The activity of biological processes and pathways between different clusters was compared through gene set variation analysis (GSVA) [26] that represents a nonparametric and unsupervised gene set enrichment method. The Hallmark gene set was retrieved from the Molecular Signatures Database as a reference. Functional annotation analyses of m6A regulators or m6A-related genes were carried out through clusterProfiler package [27].

2.7. Cell Culture and Transfection

HCC cell lines (Hep3B, HUH-7; Chinese Academy of Sciences; Shanghai, China) were grown in DMEM (Thermo Fisher Scientific, USA) plus 10% FBS (Thermo Fisher Scientific, USA), 100 units/mL ampicillin together with 100 μg/mL streptomycin at 37°C with 5% CO2. ZC3H13 plasmid was gained from GenePharma company (USA), which was transfected into Hep3B and HUH-7 cells via Lipofectamine™ 2000 transfection reagent (Thermo Fisher Scientific, USA).
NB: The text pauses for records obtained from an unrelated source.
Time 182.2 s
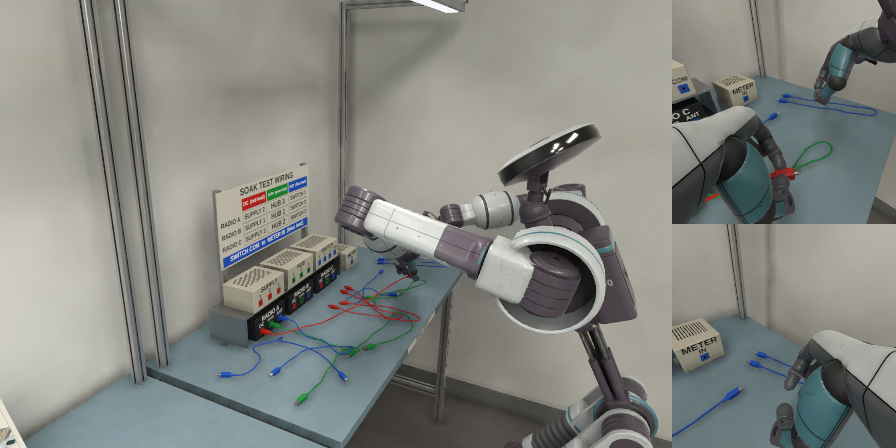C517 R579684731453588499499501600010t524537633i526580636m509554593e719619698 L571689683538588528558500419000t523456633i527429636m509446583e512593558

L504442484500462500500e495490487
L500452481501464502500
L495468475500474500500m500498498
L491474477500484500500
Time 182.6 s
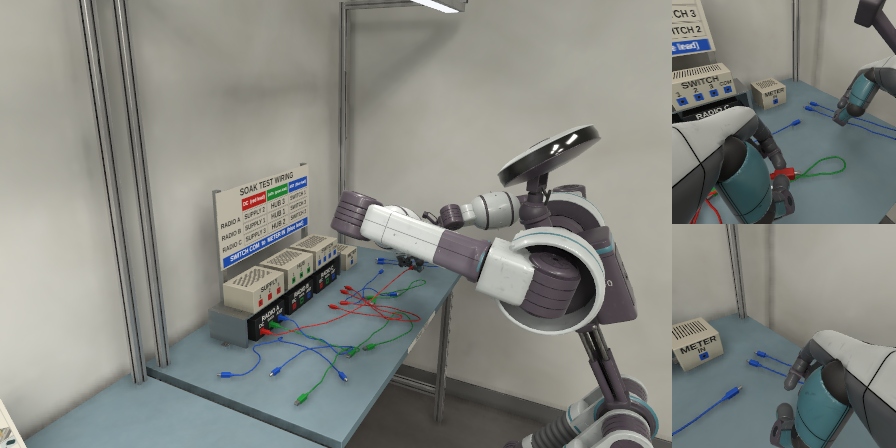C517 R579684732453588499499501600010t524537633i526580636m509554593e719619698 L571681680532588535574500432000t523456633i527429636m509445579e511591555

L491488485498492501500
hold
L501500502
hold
2.8. 5-Ethynyl-2′-deoxyuridine (EdU) Assay

Cellular proliferation was determined utilizing BeyoClick™ EdU-594 cell proliferation detection kit (C0078S; Beyotime, Shanghai, China). The transfected cells were inoculated onto 24-well plates (8 × 105 cells/well). All operations were carried out following the instructions. Under a fluorescence microscopy, the images were acquired and analyzed.

2.9. Transwell Assay

Migration and invasion were examined utilizing Transwell chambers (Corning, Shanghai, China). For invasion test, the chambers were coated by Matrigel (BD, USA), without Matrigel for migration test. HCC cells were inoculated onto the upper chambers plus serum-free media (3 × 104 cells/well). DMEM media with 10% FBS were added to the lower chambers. Following 24 h, migrated or invasive cells were fixed by 4% PFA (Beyotime, China), and dyed utilizing crystal violet. The number of migrated or invaded cells was counted at ×100 magnification utilizing an inverted light microscope.

2.10. Assessment of the TME

Single-sample gene set enrichment analyses (ssGSEA) were adopted to infer the relative infiltrations of 28 immune cell populations in the TME. The enrichment scores ranging from 0 to 1 were used to denote the relative infiltrations of each immune population based on the markers of each immune population [28, 29].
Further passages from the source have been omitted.